In a filing cabinet at the BBC TV centre there are 400 names. Some are famous. Some are unknown. But all share the distinction of having been listed as possible victims for the This Is Your Life programme.


Very few of these people will actually get as far as the screen.


For a start, four out of every five life stories which are investigated by the programme's staff are dropped for various reasons.


There might be domestic trouble. Or the facts don't match the popular legend.


Then, the show is now eight years old and when the present series comes to an end in March there are a lot of people, myself among them, who will think it has had its day - that was it's life.


More Life?


To be fair, if you place any reliance on audience figures then the show has more life in it yet.


Producer Leslie Jackson finds most of his victims as a result of letters from viewers suggesting likely names. Say about 40 to 50 such letters each day.


Of these an average of two are worth serious consideration.
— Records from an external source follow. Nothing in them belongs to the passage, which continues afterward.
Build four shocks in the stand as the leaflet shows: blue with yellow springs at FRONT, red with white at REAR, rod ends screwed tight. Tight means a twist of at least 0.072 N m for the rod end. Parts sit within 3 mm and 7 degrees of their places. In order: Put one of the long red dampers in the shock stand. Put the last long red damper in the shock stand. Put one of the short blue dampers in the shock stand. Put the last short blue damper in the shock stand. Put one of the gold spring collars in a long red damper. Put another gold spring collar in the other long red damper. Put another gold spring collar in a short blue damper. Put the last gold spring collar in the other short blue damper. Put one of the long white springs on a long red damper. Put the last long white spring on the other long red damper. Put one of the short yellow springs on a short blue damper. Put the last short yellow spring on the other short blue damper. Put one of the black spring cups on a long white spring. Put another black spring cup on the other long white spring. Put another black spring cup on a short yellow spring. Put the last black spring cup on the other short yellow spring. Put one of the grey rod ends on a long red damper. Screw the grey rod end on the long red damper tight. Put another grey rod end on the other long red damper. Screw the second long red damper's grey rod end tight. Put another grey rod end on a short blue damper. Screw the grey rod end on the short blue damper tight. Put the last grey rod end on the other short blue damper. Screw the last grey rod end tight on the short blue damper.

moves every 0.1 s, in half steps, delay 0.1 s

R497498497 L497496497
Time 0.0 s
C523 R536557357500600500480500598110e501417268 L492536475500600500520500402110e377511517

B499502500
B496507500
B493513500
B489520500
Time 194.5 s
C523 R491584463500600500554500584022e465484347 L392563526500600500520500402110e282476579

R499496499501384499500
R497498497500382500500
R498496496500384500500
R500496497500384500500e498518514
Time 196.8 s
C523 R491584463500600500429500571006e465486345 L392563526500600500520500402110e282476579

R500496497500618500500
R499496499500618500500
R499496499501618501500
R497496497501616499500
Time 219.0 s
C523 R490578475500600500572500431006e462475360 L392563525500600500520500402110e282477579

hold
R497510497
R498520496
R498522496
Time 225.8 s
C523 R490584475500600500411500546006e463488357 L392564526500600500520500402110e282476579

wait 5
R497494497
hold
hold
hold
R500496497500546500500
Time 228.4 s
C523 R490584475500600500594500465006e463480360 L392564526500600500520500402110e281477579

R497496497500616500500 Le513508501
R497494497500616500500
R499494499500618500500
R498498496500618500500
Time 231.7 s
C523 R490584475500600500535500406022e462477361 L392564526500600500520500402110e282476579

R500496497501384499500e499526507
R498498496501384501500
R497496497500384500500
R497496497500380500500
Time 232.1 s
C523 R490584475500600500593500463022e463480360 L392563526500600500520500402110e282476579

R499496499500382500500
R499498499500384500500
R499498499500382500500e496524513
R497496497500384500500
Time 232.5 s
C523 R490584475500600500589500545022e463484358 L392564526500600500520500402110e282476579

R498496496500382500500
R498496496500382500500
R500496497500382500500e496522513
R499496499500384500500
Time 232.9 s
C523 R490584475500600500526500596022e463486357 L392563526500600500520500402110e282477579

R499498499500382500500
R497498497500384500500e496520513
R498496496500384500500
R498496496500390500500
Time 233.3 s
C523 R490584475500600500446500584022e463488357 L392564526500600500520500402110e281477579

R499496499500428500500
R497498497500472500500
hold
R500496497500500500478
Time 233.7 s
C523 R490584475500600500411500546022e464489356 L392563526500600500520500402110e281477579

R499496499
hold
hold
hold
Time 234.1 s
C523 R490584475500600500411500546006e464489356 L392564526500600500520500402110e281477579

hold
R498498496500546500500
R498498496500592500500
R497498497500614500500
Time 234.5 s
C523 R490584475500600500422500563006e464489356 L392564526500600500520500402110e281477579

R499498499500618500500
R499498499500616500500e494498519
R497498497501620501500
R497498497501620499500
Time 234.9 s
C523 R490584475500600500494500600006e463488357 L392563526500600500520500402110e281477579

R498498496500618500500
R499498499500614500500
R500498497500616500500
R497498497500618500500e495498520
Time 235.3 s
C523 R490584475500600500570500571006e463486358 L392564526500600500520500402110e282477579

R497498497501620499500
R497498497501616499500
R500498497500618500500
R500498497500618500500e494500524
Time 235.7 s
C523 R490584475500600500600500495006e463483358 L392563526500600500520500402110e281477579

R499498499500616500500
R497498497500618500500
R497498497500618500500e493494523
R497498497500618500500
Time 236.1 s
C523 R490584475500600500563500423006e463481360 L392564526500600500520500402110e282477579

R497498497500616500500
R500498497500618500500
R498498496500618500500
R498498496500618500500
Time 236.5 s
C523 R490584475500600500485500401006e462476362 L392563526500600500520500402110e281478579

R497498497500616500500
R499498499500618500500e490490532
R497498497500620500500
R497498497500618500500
Too often the suggested stories are parochial or exaggerate the circumstances.


To-night's edition will be the 204th - and has an "unknown" as the victim.


This question of whether or not to have a big name is a regular headache. Half of the audience want celebrities rather than "unknowns." The other half say forget the star names and concentrate on ordinary people.


In the long run - and it seems to have been a very long run - the latter must win. So far there have been 78 celebrities whose stories have been told.


"Our ideal subject," says Mr Jackson, "is a big name who has travelled, has a strong personality, radiates warmth, and enables us to spring at least one surprise on him."


This Is Your Life has finished in America. There the policy was to concentrate on star names.